More competitors, more questions
Moreover, Stadia is just the tip of the iceberg. For example, Amazon recently rebranded its Twitch video game offerings to Twitch Prime, a signal that the cloud computing giant may be working on a cloud gaming service of its own. Separately, social networking giant Facebook is launching a Facebook Gaming app, though it has run afoul of Apple's strange iOS guidelines for such services.
But that's all small potatoes compared with efforts by Microsoft, Sony and Nvidia. All three companies will be offering cloud gaming services by the fall, and all three are already major, established providers of video gaming services running on customers' local hardware.

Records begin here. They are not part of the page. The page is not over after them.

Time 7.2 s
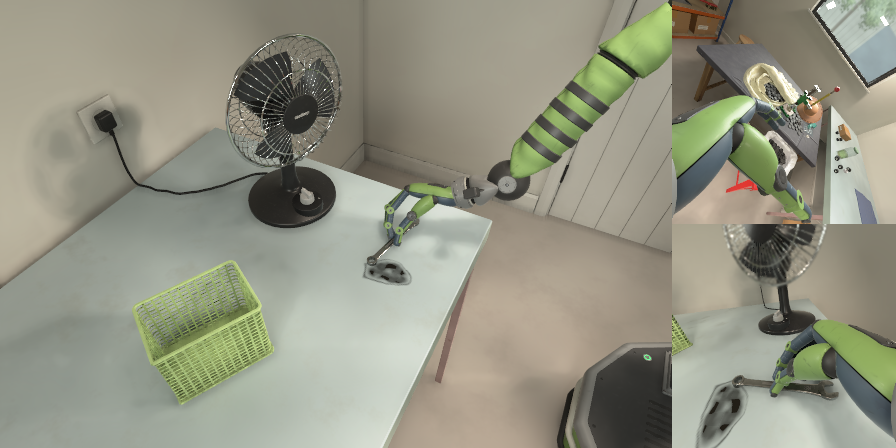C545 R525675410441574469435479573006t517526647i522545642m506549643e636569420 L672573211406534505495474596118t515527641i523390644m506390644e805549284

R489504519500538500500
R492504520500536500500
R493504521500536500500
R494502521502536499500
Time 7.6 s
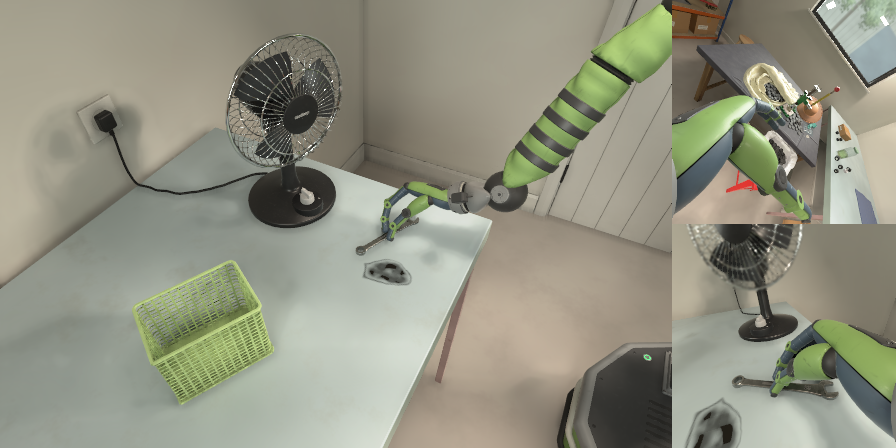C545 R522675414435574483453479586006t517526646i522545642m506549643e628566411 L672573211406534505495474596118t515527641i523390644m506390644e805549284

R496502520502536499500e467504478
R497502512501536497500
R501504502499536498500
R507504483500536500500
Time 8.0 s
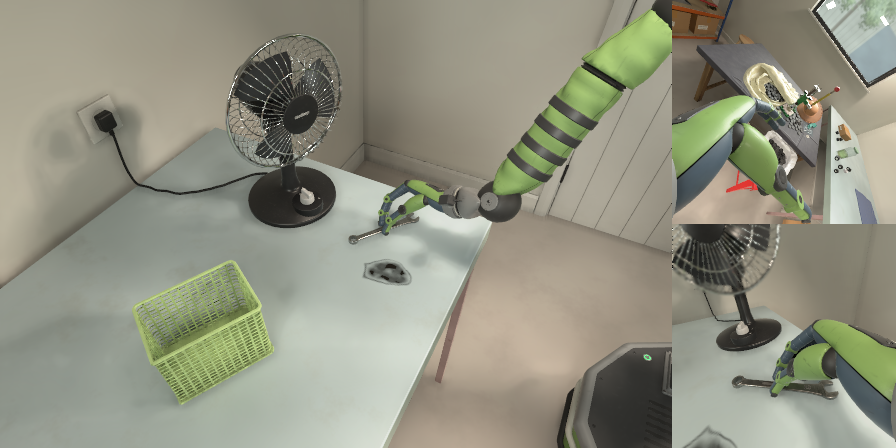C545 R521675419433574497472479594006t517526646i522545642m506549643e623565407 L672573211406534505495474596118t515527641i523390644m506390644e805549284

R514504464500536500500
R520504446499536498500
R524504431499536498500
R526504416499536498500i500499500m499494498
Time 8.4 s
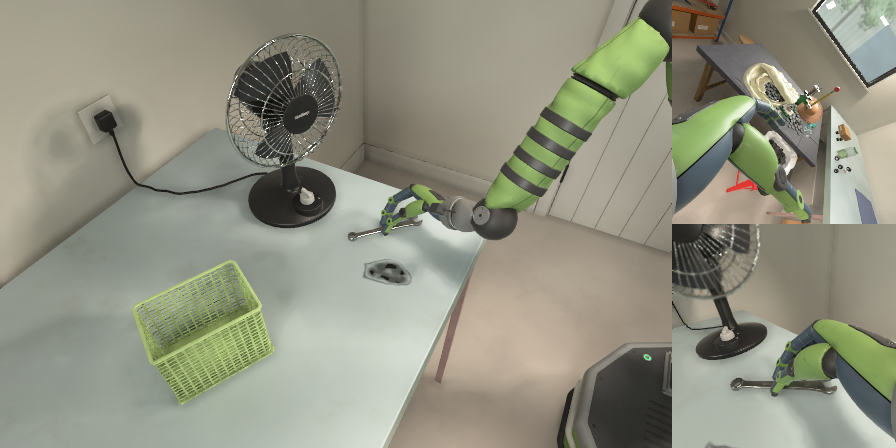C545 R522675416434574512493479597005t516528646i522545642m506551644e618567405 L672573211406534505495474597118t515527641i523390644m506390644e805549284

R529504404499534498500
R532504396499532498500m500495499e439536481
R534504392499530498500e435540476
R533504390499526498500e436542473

Collectively, these companies already count millions and millions of video game customers. And, collectively, they could create serious issues for network operators unprepared for the data their streaming services may generate online.
After all, Microsoft, Sony and Akamai have already acknowledged the threat their video gaming services pose to networks. The companies during the height of the COVID-19 pandemic said they would take steps to reduce the amount of online traffic that video games generate during peak usage hours, just like Netflix and YouTube did in Europe.
Finally, if the market for video streaming is any indication, this video game situation could get way more complicated really quickly. After all, new video streaming options now range from Disney's Disney+ to NBCUniversal's Peacock to WarnerMedia's HBO Max and that all comes just a few years after analysts had expected big things from linear TV video streaming providers like Sling TV, DirecTV Now, YouTube TV and Hulu Live, which have now stagnated.
And what of the nexus of virtual reality and video gaming, as highlighted by Facebook's Oculus and Sony's PlayStation VR? Only time will tell, but it's a safe bet such services won't reduce network traffic volumes.
The bottom line here is that the combination of sticky social networking services like Facebook, game-streaming technology like Stadia, unknowns like VR, and a pandemic that could flare up again during the winter may create a perfect storm for flatfooted network engineers still marveling over TikTok traffic increases.